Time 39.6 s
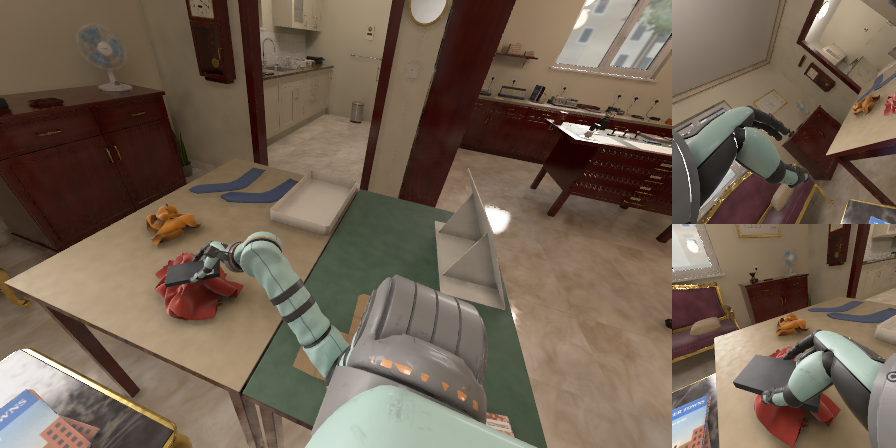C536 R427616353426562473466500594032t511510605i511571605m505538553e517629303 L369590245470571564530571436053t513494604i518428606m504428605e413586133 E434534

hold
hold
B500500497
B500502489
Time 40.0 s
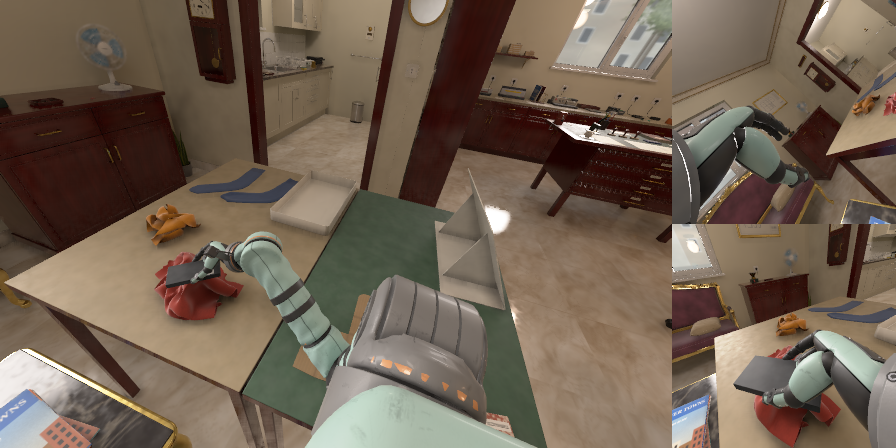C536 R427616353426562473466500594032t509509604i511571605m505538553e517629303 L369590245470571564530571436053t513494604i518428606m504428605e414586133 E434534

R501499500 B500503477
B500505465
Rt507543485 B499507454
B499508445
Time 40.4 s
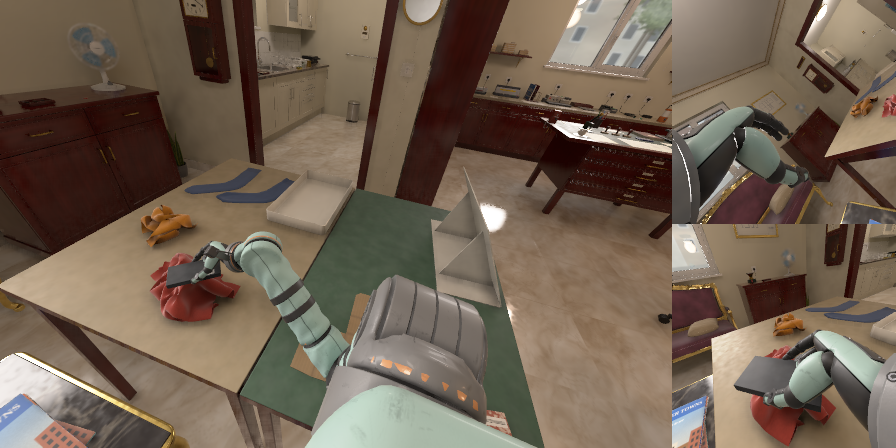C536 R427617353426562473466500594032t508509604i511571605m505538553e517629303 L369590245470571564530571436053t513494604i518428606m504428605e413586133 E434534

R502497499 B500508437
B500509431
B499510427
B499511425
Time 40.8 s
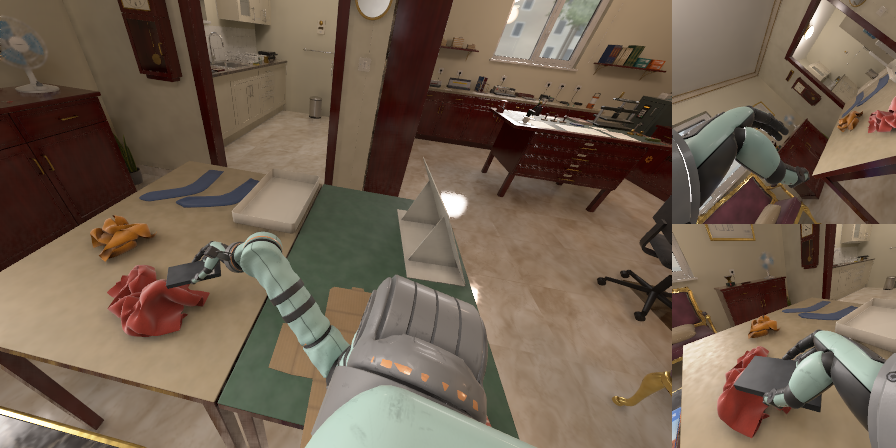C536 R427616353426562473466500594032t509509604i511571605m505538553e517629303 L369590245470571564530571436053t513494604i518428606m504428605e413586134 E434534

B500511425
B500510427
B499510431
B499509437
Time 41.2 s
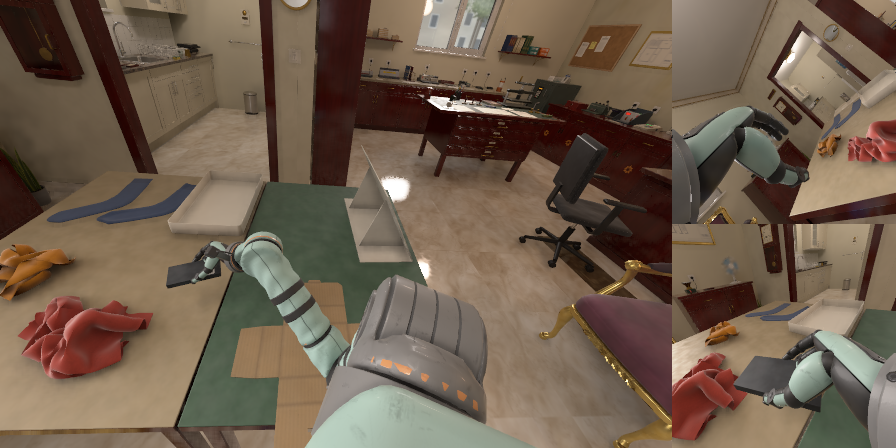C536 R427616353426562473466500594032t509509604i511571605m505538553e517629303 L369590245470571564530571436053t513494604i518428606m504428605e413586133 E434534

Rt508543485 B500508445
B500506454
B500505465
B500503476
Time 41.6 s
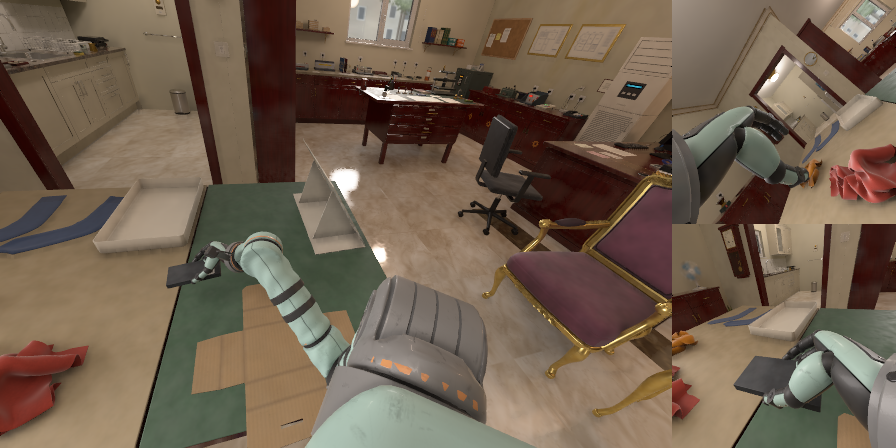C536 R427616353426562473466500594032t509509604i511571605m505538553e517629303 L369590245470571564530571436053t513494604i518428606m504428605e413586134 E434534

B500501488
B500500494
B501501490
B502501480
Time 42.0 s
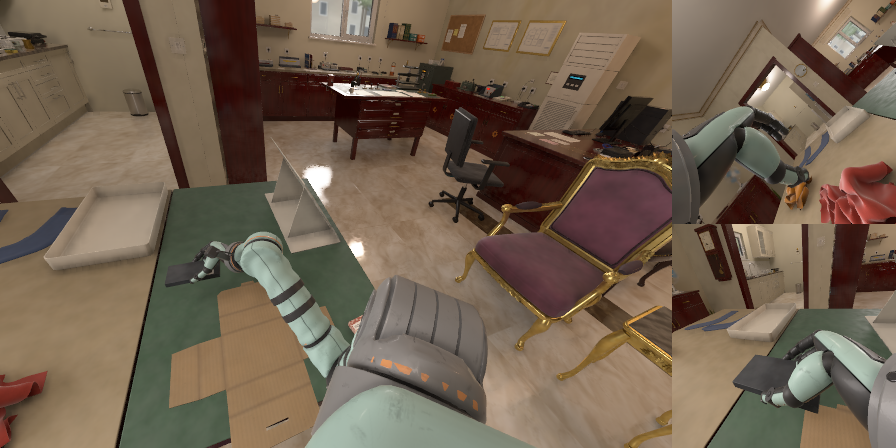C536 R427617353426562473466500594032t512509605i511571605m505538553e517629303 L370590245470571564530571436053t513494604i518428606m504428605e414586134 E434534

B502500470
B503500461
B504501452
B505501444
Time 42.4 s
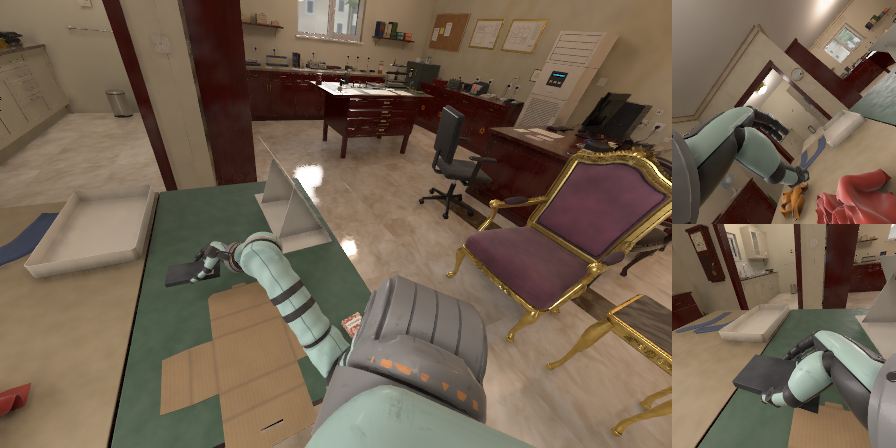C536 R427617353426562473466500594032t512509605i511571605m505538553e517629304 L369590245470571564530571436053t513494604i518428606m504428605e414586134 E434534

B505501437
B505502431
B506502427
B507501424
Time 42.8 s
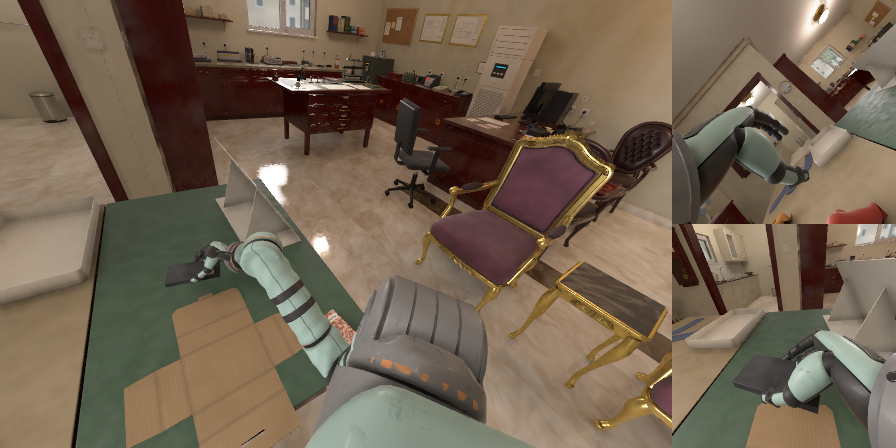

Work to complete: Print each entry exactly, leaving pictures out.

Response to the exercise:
Time 39.6 s
C536 R427616353426562473466500594032t511510605i511571605m505538553e517629303 L369590245470571564530571436053t513494604i518428606m504428605e413586133 E434534

hold
hold
B500500497
B500502489
Time 40.0 s
C536 R427616353426562473466500594032t509509604i511571605m505538553e517629303 L369590245470571564530571436053t513494604i518428606m504428605e414586133 E434534

R501499500 B500503477
B500505465
Rt507543485 B499507454
B499508445
Time 40.4 s
C536 R427617353426562473466500594032t508509604i511571605m505538553e517629303 L369590245470571564530571436053t513494604i518428606m504428605e413586133 E434534

R502497499 B500508437
B500509431
B499510427
B499511425
Time 40.8 s
C536 R427616353426562473466500594032t509509604i511571605m505538553e517629303 L369590245470571564530571436053t513494604i518428606m504428605e413586134 E434534

B500511425
B500510427
B499510431
B499509437
Time 41.2 s
C536 R427616353426562473466500594032t509509604i511571605m505538553e517629303 L369590245470571564530571436053t513494604i518428606m504428605e413586133 E434534

Rt508543485 B500508445
B500506454
B500505465
B500503476
Time 41.6 s
C536 R427616353426562473466500594032t509509604i511571605m505538553e517629303 L369590245470571564530571436053t513494604i518428606m504428605e413586134 E434534

B500501488
B500500494
B501501490
B502501480
Time 42.0 s
C536 R427617353426562473466500594032t512509605i511571605m505538553e517629303 L370590245470571564530571436053t513494604i518428606m504428605e414586134 E434534

B502500470
B503500461
B504501452
B505501444
Time 42.4 s
C536 R427617353426562473466500594032t512509605i511571605m505538553e517629304 L369590245470571564530571436053t513494604i518428606m504428605e414586134 E434534

B505501437
B505502431
B506502427
B507501424
Time 42.8 s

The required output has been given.